A Review of the Elements of an Assault Charge

Most of the actions that the state of Iowa and the federal government have criminalized require more than just action in order constitute a criminal charge. For example, a person is generally not considered guilty of theft if they legitimately take something that they think is theirs but that is actually the property of another person. This instance is one of mistake, not criminality, mainly because the individual did not have the requisite mindset to commit the alleged crime.

The same is true when it comes to a charge of assault. An assault does not necessarily involve physical conduct between an alleged perpetrator and an alleged victim. An alleged perpetrator must first make an action or threat against the alleged victim that was meant to cause that alleged victim to experience fear; next, the alleged victim must actually experience apprehension or fear as a result of the actor's conduct or threat.

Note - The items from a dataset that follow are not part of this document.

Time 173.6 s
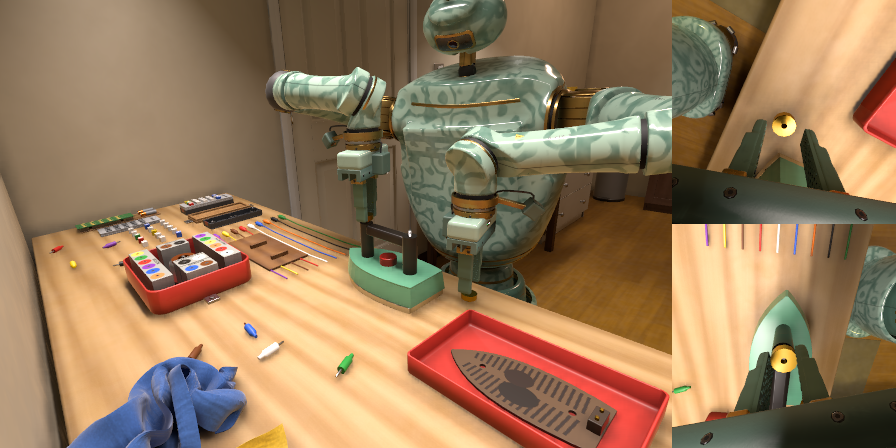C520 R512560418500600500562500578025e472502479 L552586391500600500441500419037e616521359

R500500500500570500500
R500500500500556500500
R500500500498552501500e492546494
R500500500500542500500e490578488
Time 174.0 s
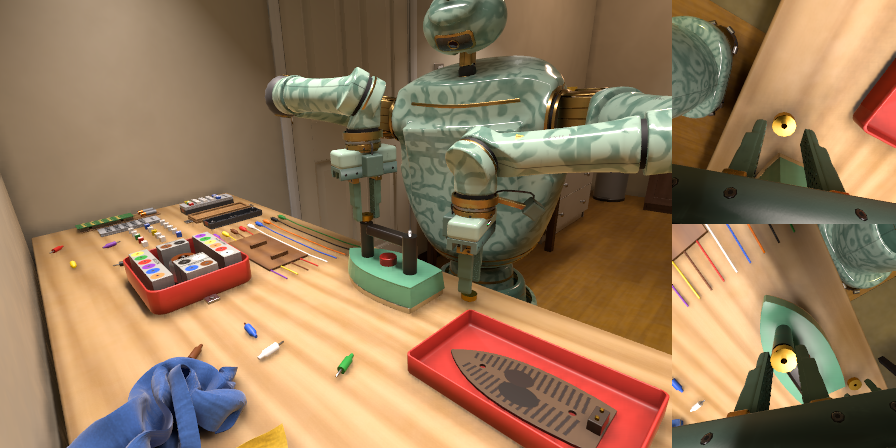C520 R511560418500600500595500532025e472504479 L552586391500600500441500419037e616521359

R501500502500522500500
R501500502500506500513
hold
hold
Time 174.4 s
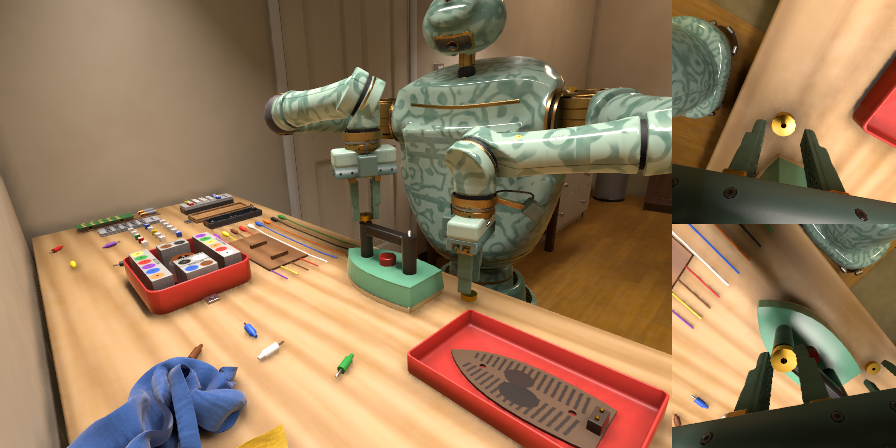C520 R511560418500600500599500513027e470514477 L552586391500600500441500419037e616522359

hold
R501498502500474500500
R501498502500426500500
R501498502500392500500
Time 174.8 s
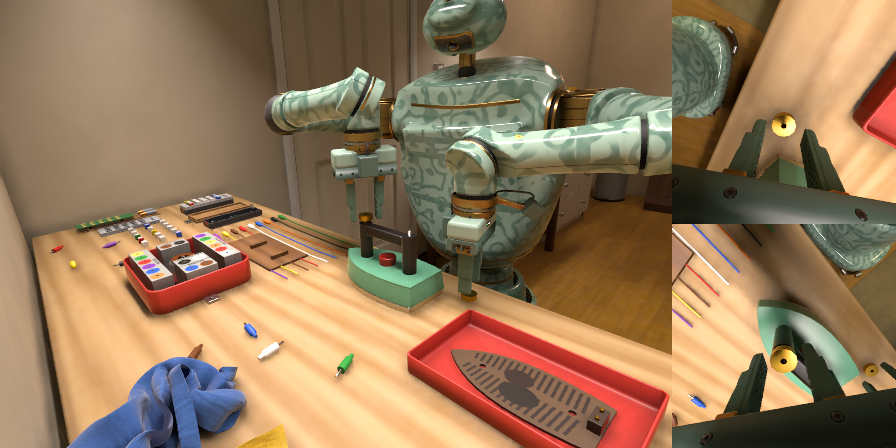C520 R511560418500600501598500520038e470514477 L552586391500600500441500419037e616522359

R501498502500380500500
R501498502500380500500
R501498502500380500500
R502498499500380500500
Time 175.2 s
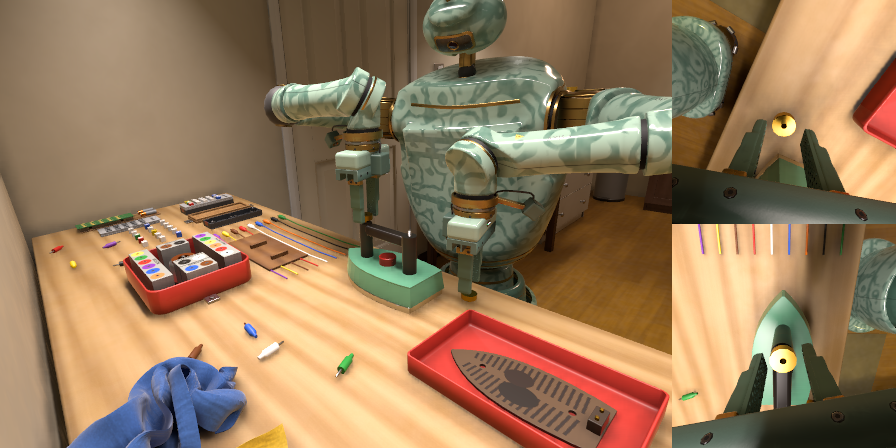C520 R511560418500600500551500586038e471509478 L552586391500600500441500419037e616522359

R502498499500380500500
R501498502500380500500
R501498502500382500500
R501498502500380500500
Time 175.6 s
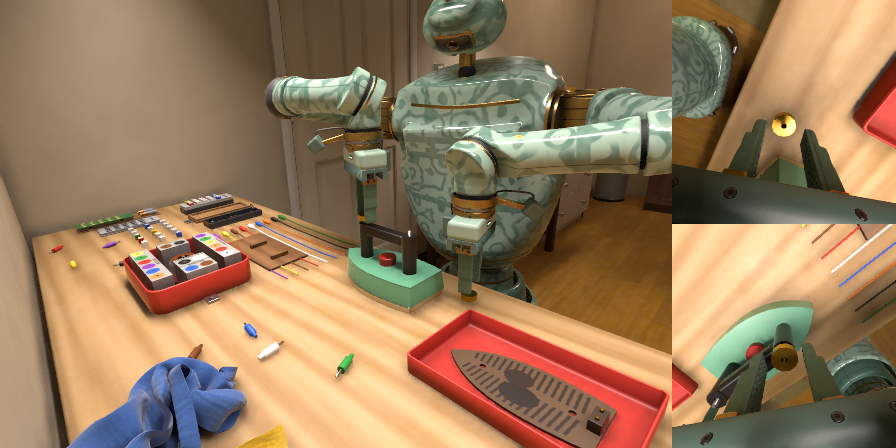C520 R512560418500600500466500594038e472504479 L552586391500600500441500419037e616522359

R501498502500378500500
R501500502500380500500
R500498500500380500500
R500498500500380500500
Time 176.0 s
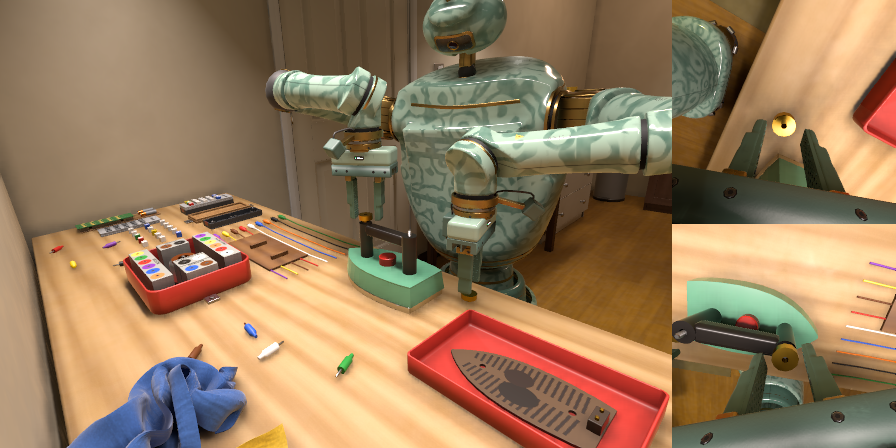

One can imagine a pair of friends arguing over a trivial matter. The argument may be heated and one of the friends may say in exasperation, "I am going to kill you!" The friend may not actually want to kill the other, may make no action to show that they want to follow through on their threat, and it is possible that the potential victim may not even perceive the comment as one of seriousness. Though a threat was made, it may not carry the intent of inflicting fear or harm against the other and therefore may not constitute a charge of assault.

Every case of assault should be reviewed by a criminal defense attorney as different factual patterns may suggest different defense strategies. Additionally, this post is not offered as legal advice. An assault conviction can impose significant penalties on an individual and therefore should be taken seriously by those who are charged with them.